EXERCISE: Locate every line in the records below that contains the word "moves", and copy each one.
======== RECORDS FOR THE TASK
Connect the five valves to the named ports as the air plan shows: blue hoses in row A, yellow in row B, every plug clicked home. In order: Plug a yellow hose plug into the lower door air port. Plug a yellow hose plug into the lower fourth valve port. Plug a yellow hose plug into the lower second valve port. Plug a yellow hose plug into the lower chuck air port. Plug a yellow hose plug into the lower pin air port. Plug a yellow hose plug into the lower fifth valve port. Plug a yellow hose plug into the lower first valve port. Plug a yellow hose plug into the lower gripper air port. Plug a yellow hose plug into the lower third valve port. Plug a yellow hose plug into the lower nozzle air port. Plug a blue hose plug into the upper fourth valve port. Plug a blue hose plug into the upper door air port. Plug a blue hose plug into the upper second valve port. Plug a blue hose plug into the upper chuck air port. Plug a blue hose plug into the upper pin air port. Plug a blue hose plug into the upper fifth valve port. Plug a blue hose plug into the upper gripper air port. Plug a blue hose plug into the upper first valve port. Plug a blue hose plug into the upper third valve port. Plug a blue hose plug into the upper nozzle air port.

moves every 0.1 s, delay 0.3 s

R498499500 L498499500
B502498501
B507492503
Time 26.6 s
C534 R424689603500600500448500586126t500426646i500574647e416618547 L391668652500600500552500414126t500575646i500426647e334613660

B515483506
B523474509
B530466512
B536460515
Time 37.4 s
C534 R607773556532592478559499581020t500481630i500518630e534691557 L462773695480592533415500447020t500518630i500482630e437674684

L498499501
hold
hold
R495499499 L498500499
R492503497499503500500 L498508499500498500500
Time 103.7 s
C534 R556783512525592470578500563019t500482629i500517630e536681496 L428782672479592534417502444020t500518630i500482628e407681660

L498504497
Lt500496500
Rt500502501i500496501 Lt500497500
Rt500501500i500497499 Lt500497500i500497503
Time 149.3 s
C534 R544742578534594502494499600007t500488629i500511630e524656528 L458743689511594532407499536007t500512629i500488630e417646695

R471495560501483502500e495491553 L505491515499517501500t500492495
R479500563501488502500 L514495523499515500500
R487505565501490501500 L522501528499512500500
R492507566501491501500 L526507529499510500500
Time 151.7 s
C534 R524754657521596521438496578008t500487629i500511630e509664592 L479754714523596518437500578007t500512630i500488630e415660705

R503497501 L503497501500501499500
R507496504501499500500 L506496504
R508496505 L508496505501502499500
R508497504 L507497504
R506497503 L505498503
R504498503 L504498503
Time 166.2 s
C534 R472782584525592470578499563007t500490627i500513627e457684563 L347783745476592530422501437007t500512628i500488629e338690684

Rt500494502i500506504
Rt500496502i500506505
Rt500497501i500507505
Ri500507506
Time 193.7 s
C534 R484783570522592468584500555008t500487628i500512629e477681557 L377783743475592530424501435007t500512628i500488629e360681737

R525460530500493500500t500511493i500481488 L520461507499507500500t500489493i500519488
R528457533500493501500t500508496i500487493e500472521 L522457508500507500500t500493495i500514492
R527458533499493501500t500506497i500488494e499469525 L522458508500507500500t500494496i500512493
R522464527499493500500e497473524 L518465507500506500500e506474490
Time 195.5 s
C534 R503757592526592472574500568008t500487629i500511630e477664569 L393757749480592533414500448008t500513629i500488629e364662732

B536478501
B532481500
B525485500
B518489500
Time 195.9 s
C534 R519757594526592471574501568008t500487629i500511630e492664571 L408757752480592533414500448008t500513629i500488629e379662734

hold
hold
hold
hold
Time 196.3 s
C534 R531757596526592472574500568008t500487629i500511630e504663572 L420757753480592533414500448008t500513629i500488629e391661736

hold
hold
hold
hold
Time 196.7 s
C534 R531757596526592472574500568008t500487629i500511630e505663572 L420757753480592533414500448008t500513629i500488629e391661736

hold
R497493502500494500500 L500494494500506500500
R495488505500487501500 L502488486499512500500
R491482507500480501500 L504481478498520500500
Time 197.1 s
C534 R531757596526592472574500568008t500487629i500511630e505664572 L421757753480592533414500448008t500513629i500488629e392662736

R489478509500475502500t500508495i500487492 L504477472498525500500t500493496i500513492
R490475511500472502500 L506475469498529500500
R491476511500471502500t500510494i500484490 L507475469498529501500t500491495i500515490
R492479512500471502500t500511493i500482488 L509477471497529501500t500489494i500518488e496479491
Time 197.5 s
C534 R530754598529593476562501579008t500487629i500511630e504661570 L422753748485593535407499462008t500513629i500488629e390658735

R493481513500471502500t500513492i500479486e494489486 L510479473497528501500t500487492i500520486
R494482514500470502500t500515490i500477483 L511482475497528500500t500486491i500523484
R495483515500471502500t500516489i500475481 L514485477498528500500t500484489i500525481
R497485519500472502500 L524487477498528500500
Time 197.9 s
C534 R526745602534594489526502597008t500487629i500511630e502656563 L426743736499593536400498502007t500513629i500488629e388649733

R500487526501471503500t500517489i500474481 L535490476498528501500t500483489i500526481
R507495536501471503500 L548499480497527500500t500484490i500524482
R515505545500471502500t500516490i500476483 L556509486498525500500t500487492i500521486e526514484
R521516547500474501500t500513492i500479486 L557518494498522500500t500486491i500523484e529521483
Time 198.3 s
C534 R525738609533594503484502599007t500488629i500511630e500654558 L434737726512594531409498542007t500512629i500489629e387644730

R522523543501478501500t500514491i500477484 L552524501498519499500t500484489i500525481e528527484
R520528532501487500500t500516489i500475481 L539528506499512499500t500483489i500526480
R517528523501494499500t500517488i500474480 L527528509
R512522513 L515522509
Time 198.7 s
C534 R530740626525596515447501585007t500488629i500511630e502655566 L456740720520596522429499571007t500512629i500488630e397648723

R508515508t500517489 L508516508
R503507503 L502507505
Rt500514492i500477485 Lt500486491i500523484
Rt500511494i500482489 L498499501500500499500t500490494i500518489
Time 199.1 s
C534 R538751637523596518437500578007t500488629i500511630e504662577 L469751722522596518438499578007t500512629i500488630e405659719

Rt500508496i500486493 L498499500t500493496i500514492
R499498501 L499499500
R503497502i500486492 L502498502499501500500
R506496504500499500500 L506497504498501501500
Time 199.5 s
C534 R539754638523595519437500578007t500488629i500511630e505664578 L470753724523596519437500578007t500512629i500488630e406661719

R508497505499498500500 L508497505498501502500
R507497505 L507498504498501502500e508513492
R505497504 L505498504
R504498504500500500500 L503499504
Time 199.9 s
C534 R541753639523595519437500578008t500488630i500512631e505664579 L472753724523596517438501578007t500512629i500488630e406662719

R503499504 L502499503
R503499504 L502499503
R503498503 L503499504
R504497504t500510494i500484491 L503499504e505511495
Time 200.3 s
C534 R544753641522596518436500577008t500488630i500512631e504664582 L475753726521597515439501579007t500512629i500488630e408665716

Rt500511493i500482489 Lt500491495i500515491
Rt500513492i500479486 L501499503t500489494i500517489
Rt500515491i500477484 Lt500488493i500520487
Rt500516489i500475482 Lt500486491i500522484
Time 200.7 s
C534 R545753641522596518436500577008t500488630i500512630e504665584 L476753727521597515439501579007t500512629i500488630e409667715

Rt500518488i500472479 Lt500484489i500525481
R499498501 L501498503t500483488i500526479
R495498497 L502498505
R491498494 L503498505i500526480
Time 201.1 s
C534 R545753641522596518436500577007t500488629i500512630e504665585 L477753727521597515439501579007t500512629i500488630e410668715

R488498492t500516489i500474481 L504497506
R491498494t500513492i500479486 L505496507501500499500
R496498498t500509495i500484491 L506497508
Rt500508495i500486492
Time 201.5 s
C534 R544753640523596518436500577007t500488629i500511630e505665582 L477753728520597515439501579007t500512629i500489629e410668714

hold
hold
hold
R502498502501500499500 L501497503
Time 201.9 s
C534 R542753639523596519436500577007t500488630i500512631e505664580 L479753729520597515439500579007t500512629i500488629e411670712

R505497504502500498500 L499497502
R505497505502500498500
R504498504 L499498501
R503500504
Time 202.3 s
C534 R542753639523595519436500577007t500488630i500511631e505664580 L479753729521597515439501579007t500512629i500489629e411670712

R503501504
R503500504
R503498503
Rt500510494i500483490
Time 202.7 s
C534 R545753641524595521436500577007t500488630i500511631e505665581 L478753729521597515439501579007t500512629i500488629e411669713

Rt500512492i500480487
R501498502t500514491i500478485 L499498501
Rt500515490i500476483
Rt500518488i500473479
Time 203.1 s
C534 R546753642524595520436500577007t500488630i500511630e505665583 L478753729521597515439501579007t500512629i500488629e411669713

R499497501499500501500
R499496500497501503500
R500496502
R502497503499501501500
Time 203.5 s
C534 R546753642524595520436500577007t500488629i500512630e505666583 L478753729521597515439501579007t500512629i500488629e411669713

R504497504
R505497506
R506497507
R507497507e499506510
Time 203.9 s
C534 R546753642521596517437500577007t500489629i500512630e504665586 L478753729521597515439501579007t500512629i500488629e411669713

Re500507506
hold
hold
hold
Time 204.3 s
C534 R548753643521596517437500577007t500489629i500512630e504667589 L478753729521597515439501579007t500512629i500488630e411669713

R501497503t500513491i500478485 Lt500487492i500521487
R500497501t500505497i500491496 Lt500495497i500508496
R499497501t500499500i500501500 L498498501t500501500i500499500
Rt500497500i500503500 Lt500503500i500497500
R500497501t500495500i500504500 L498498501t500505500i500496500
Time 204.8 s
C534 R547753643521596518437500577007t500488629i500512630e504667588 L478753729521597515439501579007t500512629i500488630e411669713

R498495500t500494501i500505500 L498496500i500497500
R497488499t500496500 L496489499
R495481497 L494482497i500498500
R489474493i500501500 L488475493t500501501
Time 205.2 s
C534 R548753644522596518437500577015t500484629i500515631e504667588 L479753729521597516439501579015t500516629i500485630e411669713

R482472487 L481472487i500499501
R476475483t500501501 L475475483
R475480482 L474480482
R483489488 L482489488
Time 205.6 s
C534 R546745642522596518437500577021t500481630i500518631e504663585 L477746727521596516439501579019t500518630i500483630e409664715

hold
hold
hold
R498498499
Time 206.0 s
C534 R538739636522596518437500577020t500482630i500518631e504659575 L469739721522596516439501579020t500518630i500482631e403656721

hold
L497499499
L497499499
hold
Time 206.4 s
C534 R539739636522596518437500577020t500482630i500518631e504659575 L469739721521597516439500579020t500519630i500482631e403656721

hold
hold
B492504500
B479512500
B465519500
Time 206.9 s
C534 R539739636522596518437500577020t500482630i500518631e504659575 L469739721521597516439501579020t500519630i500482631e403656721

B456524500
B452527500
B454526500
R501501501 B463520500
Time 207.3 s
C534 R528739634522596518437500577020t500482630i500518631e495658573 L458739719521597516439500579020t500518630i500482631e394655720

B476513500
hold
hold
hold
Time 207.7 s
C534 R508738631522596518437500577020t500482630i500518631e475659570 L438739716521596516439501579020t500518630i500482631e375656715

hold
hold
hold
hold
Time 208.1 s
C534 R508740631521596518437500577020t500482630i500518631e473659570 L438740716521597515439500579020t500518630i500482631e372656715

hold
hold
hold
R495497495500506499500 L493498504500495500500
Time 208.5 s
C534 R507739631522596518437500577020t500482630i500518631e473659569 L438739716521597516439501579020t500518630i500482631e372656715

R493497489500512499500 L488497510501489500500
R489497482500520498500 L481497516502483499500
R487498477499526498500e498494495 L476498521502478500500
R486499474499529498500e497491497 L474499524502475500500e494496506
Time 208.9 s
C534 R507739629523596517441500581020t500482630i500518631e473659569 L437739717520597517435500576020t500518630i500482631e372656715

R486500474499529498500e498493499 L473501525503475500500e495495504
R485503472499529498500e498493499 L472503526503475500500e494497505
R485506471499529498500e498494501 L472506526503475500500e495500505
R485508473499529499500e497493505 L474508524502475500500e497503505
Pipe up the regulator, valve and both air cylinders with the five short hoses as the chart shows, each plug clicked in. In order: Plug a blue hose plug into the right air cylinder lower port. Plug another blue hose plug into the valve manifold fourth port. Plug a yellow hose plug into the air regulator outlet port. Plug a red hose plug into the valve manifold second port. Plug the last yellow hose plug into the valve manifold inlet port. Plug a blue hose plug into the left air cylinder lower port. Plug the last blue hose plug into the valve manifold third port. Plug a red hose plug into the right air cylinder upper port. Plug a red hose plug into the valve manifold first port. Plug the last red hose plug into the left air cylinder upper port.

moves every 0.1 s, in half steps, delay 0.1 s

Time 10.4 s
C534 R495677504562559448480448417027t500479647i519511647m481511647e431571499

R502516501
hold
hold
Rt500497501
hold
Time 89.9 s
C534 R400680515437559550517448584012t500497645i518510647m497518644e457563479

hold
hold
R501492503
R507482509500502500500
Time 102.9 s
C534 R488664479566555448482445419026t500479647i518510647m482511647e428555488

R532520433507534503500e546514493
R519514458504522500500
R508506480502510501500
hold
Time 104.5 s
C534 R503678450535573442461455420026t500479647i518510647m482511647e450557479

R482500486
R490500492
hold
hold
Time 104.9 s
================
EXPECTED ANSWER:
moves every 0.1 s, delay 0.3 s
moves every 0.1 s, in half steps, delay 0.1 s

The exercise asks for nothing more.